Author, editor and scholar

Born: November 21, 1924;

Died: January 16, 2020.

CHRISTOPHER Tolkien, who has died aged 95, was an English editor, author, literary translator and academic, who would have been recognisable enough through his surname alone. As the son of The Hobbit and The Lord of the Rings’ author JRR Tolkien, he bore the distinctive name of one of the 20th century’s most celebrated writers; yet Tolkien’s contribution to his father’s work, both during and after the elder Tolkien’s life, was key to its execution and legacy in many ways.

In his youth, Christopher was a reader and helpful critic of his father’s famous manuscripts, receiving posted drafts of The Lords of the Rings while on wartime service, while in later life he made his own, ever-increasing impact upon the legend of his father’s invented Middle-earth. Following JRR Tolkien’s death in 1973 at the age of 81, Christopher became the executor and diligent chronicler of his legacy, compiling and releasing volumes of his drafts and unfinished writings, and consolidating a large body of work which already consisted of a number of meticulously-researched and realised fantasy volumes.
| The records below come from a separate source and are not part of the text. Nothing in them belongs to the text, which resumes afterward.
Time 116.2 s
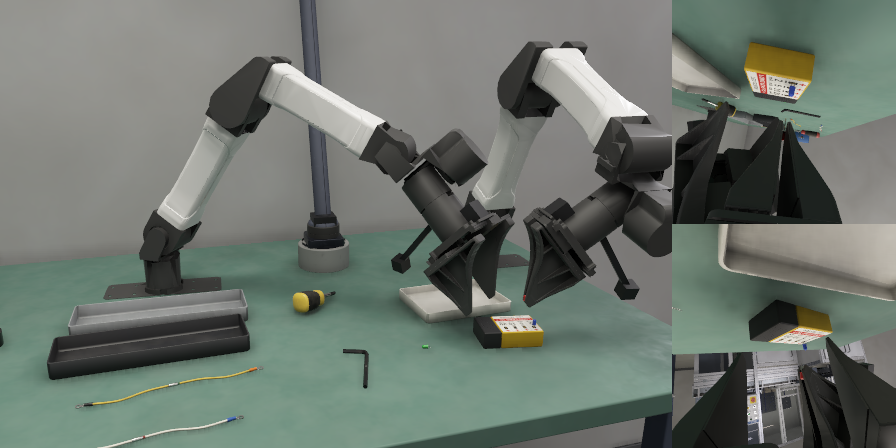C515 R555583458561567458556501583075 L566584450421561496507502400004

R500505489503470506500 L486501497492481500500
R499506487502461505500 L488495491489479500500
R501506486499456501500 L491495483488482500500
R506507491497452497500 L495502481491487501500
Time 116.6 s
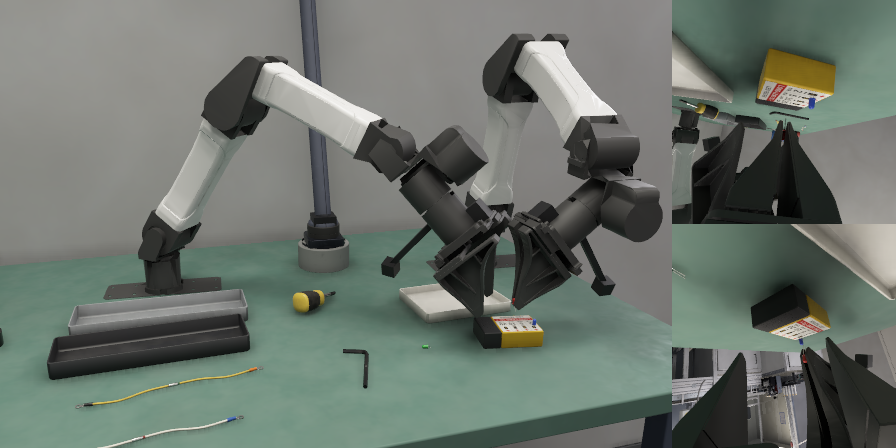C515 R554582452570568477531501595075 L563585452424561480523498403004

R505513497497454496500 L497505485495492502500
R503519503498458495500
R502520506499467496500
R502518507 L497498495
Most famously, Christopher constructed and edited his father’s third most famous work, The Silmarillion, for posthumous publication in 1977, a task he agreed to before JRR’s death. A series of stories which tell the wider tales of the fictional universe in which Middle-earth sits, and which he began writing in 1914, The Silmarillion was originally presented by Tolkien Snr in rough form to his publisher as the follow-up to The Hobbit, which was published in 1937.

Its rejection saw Tolkien begin work on The Lord of the Rings instead, with Christopher (and his Canadian assistant Guy Gavriel Kay, later a celebrated fantasy author in his own right) compiling his drafts and notes, and the younger Tolkien’s own stylistically sympathetic linking text, into the new narrative. Between 1983 and 1996 Christopher Tolkien created what might be considered his masterpiece as an editor – The History of Middle-earth, a collection of twelve volumes which gathered much of his father’s writings together into an extensive examination of his creative process.
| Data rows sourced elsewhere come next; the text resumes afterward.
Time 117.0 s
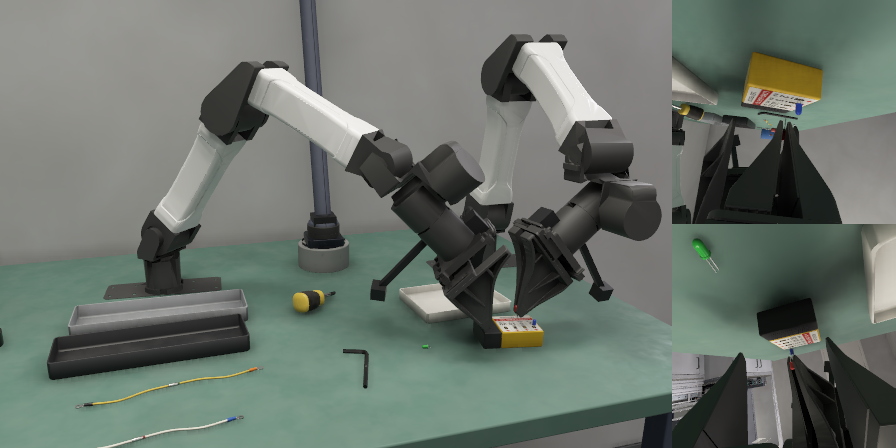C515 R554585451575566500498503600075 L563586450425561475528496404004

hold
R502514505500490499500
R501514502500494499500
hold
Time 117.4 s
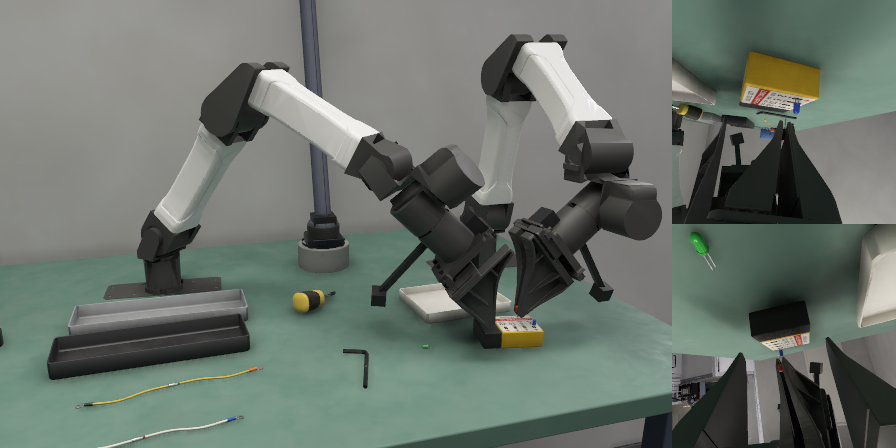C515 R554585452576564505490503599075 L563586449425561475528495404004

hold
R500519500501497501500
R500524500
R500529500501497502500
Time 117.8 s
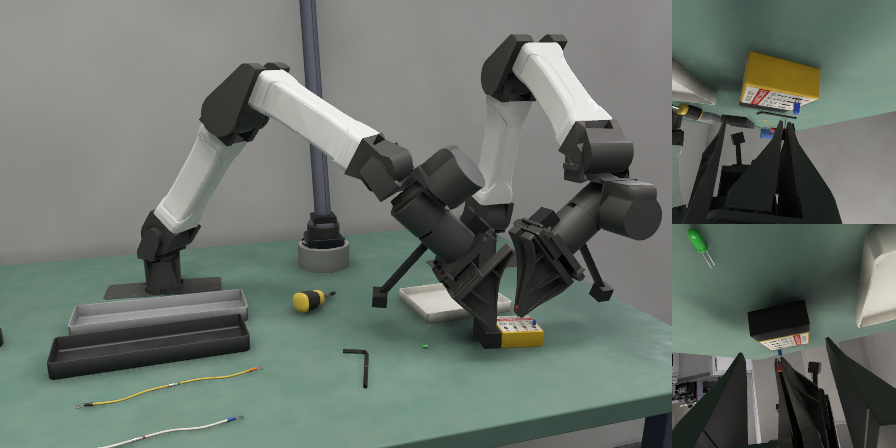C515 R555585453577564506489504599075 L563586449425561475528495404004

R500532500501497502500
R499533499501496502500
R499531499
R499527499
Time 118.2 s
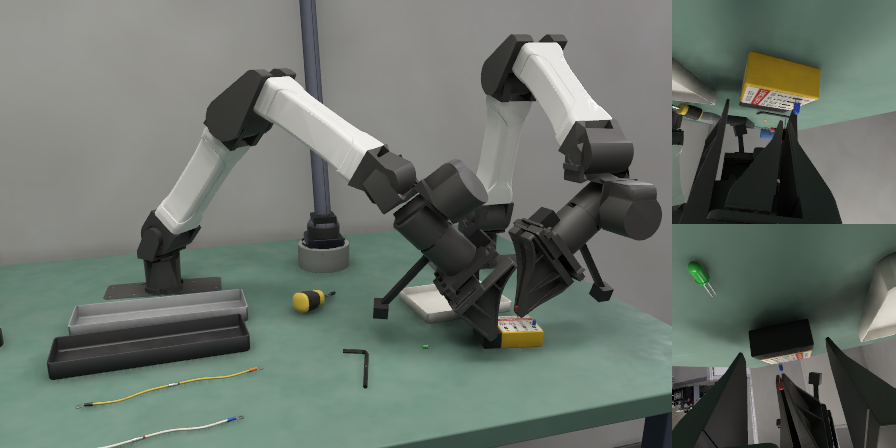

In more recent years, Christopher – as editor once more – and illustrator Alan Lee created three books of stand-alone JRR Tolkien stories drawn from much of the unfinished material used in the Silmarillion and elsewhere; The Children of Hurin (2007), Beren and Luthien (2017) and The Fall of Gondolin (2018), each set long before the events of The Hobbit. Much like The Silmarillion, the mixed critical reaction to these diligent reconstructions of JRR Tolkien’s style were in inverse proportion to the enthusiasm with which Tolkien’s fans received these welcome expansions to his ‘legendarium’, his wider mythos

One of Tolkien’s most unusual early contributions was the map of his father’s invented lands which he drew in 1953 for the first print edition of The Lord of the Rings. Created using JRR Tolkien’s own hastily-assembled rough map, which he used for reference while writing, Tolkien’s map was hastily-drawn and not entirely accurate to the story, so he redrew it in more detail for his edited collection of his father’s Unfinished Tales in 1980. A small but distinctive element of the Lord of the Rings mythos, this map gave birth to the now common concept in fantasy writing that new imagined lands should come with their own complete physical geography; the original ion of the British Library.

Christopher John Reuel Tolkien was born in Leeds in 1924, the third of four children of John Ronald Reuel and Edith (nee Bratt) Tolkien. He was privately educated at the Dragon School in Oxford and the Oratory School near Reading, and studied an MA and a B.Litt. in English Literature at Trinity College, Oxford. He joined the university’s Inklings literary group alongside his father and authors including CS Lewis, and receiving the Bodley Medal from his alma mater in 2016. Between school and university, he trained with the Royal Air Force in South Africa during the Second World War.

In addition to the above, Tolkien also edited, jointly or alone, collections of his father’s letters, essays and drawings, and the elder Tolkien’s translation of the epic poem Beowulf, as well as chairing the Tolkien Estate. He was ambivalent about Peter Jackson’s film adaptations of his father’s work, reaching a financial settlement with the producers prior to the Hobbit trilogy. From his first marriage he had a son, Simon (from whom he was briefly estranged, due to disputes over his father’s estate), and two children, Adam and Rachel, with his second wife Baillie Klass. From 1975 the couple lived in the south of France, where Tolkien died.